Second thing I got wrong: the secondary. I thought losing some pieces from last year would hurt them. Instead, they got better. The communication improved. The tackling improved. They stopped giving up those backbreaking 40-yard completions that killed them in 2024.
Third thing: Tim DeRuyter’s scheme. I’ve been critical of DeRuyter in the past. Thought he was too conservative, didn’t generate enough pressure, relied too much on coverage. This year he adjusted. More aggressive on early downs. More creative blitz packages. More trust in his corners to play man coverage.
The BYU game was a masterpiece of defensive game planning. They took away the quick throws that BYU loves. They made Jake Retzlaff hold the ball. And when he held it, Rodriguez and the defensive line made him pay.
Here’s a stat that blew my mind: BYU averaged 2.8 yards per carry in the championship. 2.8. Against a team that ran for 150+ in like eight games this year. Tech’s front seven completely dominated.
So yeah. I was wrong. The Tech defense wasn’t a weakness. It was the reason they won a championship.
Jake has been insufferable about this, by the way. He keeps texting me screenshots of my preseason predictions with crying laughing emojis.

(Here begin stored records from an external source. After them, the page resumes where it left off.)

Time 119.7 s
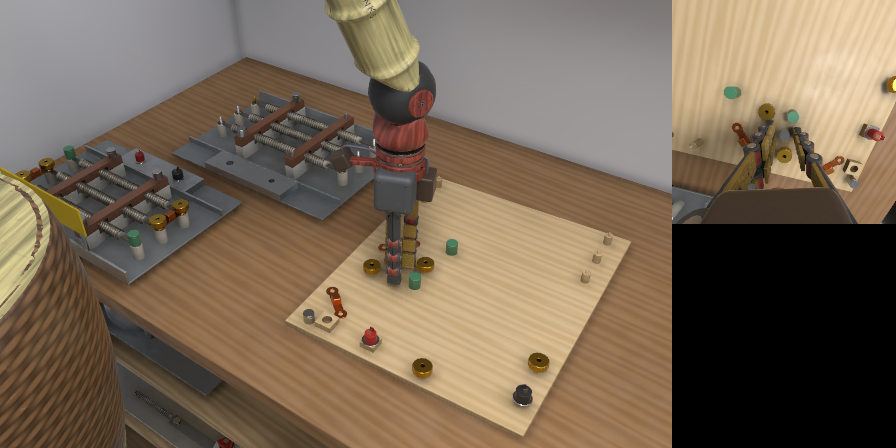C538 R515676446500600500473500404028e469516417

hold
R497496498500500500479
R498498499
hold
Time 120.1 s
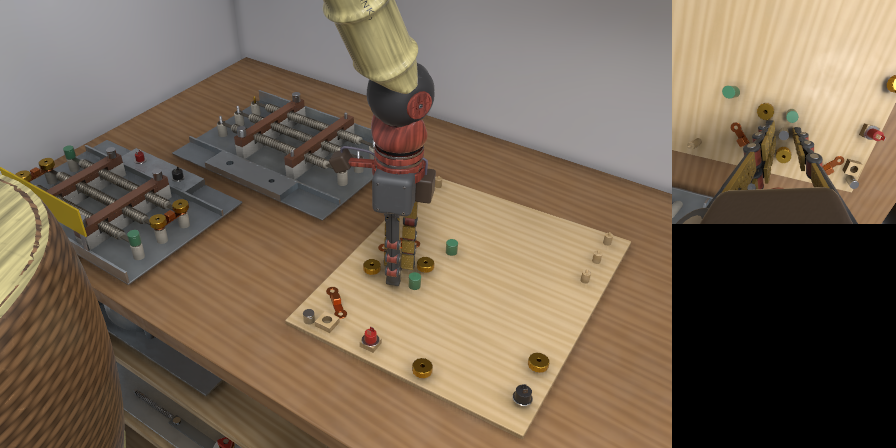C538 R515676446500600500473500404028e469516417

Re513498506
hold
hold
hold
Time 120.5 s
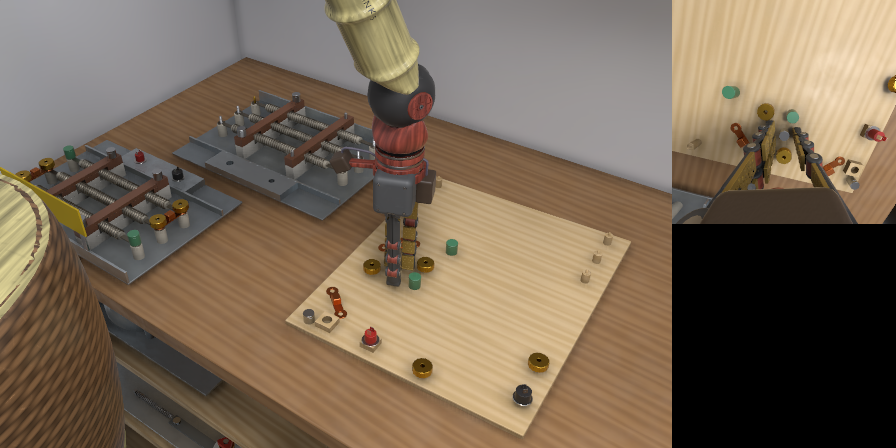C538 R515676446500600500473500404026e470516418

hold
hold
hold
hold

I deserve it. I do.
Jake’s note: HAHAHAHA. I told you. I TOLD YOU. But no, “Jake, you’re being a homer, Tech’s defense can’t stop anyone.” WHO’S THE HOMER NOW MIKE.

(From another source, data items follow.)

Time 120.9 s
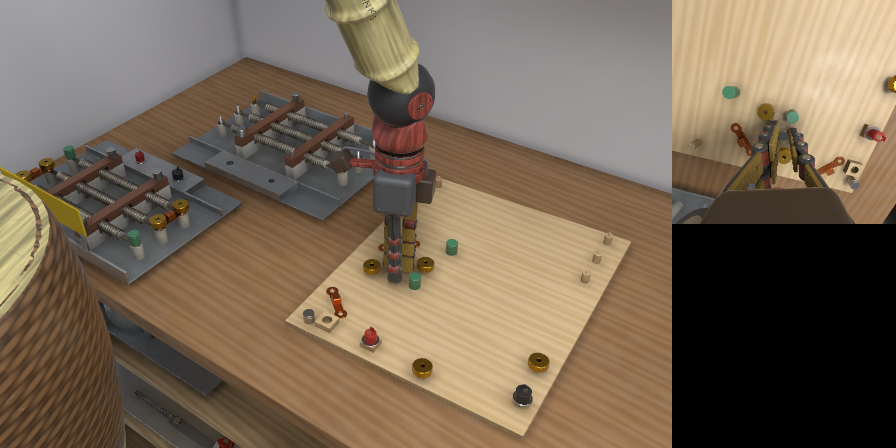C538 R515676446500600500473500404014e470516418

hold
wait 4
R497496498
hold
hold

Look, I still think I was right to be skeptical based on the information available in August. But the information changed. The team improved. And I should’ve updated my priors faster.
That’s on me.
Credit to Joey McGuire. Credit to Tim DeRuyter. Credit to Jacob Rodriguez and every single player on that defense.
You earned it. Even if it pains me to admit it.
— Mike
P.S. — This doesn’t mean I think Tech beats Notre Dame. That’s a different conversation. But the defense is legit. I won’t doubt them again.
Jake’s note: “I won’t doubt them again” SCREENSHOT. SAVED. FOREVER.